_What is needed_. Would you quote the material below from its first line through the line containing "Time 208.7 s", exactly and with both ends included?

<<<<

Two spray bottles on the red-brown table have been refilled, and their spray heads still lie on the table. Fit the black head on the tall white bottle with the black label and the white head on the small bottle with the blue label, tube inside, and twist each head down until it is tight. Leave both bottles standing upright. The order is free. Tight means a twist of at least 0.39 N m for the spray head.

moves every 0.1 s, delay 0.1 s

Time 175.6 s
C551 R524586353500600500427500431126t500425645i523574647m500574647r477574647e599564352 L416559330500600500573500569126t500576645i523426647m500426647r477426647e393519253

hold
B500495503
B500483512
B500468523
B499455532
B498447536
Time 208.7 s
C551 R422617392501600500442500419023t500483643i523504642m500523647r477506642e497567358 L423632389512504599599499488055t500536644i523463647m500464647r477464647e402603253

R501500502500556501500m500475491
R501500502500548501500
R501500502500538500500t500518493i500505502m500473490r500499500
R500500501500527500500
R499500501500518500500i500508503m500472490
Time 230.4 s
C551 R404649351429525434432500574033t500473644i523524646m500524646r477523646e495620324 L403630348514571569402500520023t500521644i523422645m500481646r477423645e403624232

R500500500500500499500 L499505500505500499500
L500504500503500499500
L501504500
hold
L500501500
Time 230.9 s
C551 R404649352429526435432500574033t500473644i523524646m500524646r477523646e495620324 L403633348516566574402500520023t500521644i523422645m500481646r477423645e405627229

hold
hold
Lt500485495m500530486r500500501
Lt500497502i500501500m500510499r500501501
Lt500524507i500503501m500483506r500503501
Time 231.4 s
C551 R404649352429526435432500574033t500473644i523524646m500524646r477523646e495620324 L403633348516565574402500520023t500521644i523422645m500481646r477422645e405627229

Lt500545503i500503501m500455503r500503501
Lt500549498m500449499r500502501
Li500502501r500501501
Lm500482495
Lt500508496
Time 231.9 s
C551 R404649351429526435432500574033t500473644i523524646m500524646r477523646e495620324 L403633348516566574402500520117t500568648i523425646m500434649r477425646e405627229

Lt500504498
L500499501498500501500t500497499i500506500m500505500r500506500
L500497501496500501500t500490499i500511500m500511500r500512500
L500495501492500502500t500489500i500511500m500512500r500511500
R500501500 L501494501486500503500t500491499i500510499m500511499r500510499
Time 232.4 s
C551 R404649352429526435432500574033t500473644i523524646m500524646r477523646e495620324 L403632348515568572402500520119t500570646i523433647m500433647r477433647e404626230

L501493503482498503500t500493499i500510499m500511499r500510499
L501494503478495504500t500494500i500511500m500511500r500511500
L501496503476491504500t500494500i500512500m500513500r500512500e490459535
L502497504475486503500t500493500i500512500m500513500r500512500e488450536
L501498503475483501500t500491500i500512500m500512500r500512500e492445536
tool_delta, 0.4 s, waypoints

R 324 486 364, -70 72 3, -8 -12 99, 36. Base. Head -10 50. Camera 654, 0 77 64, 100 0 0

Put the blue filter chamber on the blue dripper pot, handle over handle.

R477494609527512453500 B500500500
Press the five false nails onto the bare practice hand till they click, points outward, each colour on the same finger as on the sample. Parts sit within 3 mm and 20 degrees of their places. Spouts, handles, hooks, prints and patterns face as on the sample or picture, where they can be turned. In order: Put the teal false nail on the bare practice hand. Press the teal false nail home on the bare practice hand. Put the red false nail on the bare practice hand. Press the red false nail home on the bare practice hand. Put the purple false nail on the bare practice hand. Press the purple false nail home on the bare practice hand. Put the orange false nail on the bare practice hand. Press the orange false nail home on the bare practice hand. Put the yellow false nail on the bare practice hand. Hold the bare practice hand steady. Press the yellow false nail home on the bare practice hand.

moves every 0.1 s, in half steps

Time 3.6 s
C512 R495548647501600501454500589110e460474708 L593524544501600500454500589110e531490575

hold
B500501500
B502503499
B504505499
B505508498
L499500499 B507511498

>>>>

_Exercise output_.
Two spray bottles on the red-brown table have been refilled, and their spray heads still lie on the table. Fit the black head on the tall white bottle with the black label and the white head on the small bottle with the blue label, tube inside, and twist each head down until it is tight. Leave both bottles standing upright. The order is free. Tight means a twist of at least 0.39 N m for the spray head.

moves every 0.1 s, delay 0.1 s

Time 175.6 s
C551 R524586353500600500427500431126t500425645i523574647m500574647r477574647e599564352 L416559330500600500573500569126t500576645i523426647m500426647r477426647e393519253

hold
B500495503
B500483512
B500468523
B499455532
B498447536
Time 208.7 s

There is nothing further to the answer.